چكيده به لاتين
In recent years, identifying cancerous transformations in living cells based on their mechanical properties and surface topography has gained attention as a non-invasive method for cancer diagnosis. Atomic force microscopy, with its nanometric precision and capability to operate under physiological conditions, serves as a powerful tool for studying cells. However, challenges such as slow scanning speed and the potential risk of damaging living tissues still exist.
To overcome these limitations, manipulation process modeling has been proposed to determine the permissible force range for non-damaging manipulation. In this study, to enhance the accuracy of cell manipulation modeling in liquid environments, the effects of three key parameters—friction, folding factor, and adhesion—were analyzed. Given the increasing incidence of breast cancer and hematological malignancies in recent years, healthy and cancerous breast cells, healthy and cancerous blood cells, as well as healthy red blood cells and minor thalassemic red blood cells were studied using atomic force microscope. Contact mechanics modeling and experimental testing were conducted on these samples for a more precise analysis of the contact behavior of these cells, various contact mechanics theories were applicated. Additionally, red blood cell contacts mechanics simulations using COMSOL software have been employed to validate the mathematical modeling, and the optimal positioning angle of the two AFM probes has also been investigated using this method.
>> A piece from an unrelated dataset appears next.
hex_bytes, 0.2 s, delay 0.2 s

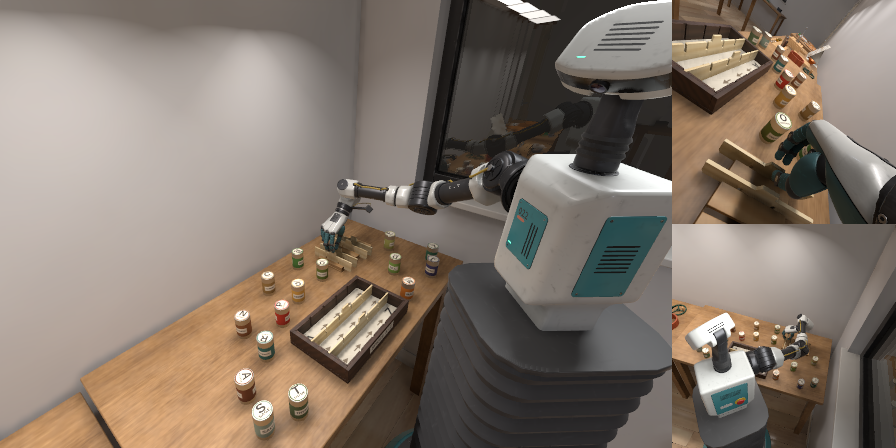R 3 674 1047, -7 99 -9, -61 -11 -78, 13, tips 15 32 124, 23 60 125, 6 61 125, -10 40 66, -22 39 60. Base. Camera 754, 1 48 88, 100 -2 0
The results indicated that at the nanometric scale, due to negligible adhesive forces and the small Tabor number, the Derjaguin-Muller-Toporov theory provides a more accurate description compared to the Johnson-Kendall-Roberts theory. However, in cases of significant cellular deformation, the Tatara and Chang contact theories offer higher accuracy. Additionally, V-shaped cantilevers were found to be a more appropriate choice for biological cell manipulation due to their high flexibility. In the dual-probe configuration with a 120-degree angle, it has reduced the indentation depth into the cell by up to 26% for each probe compared to the single-probe mode. Furthermore, environmental property analysis demonstrated that with increasing density and viscosity of the surrounding medium, the indentation depth under an identical contact force increase. For cell sample preparation, two methods—"fresh" and "stamp" state—were employed to prevent unwanted cell aggregation. The results showed that breast and white blood cell malignancy reduced their dimensions. For example, leukemia cells in "stamp" and "fresh" state conditions were at least 45% and 48% smaller, and at most 61% and 63% smaller compared to healthy white blood cells, respectively. Moreover, while breast cell malignancy decreased its elastic modulus, red blood cell malignancy increased it. The elastic modulus of leukemia cells in "stamp" and "fresh" state conditions was measured as 1.45 kPa and 0.85 kPa, respectively, showing an increase of 23% and 5% compared to healthy white blood cells. Importantly, cancerous transformation did not induce significant changes in the topography of breast and white blood cells. Additionally, leukemia cells in the "fresh state" condition exhibited greater deformability, leading to a 17% lower elastic modulus than in the "stamp state" condition. Moreover, the adhesion force and work of adhesion of leukemia cells were significantly higher in "fresh state" compared to "stamp state". Overall, these investigations revealed that while cancerous transformation does not notably alter cell topography, mechanical characterization of cells provides a more suitable approach for assessing their health status.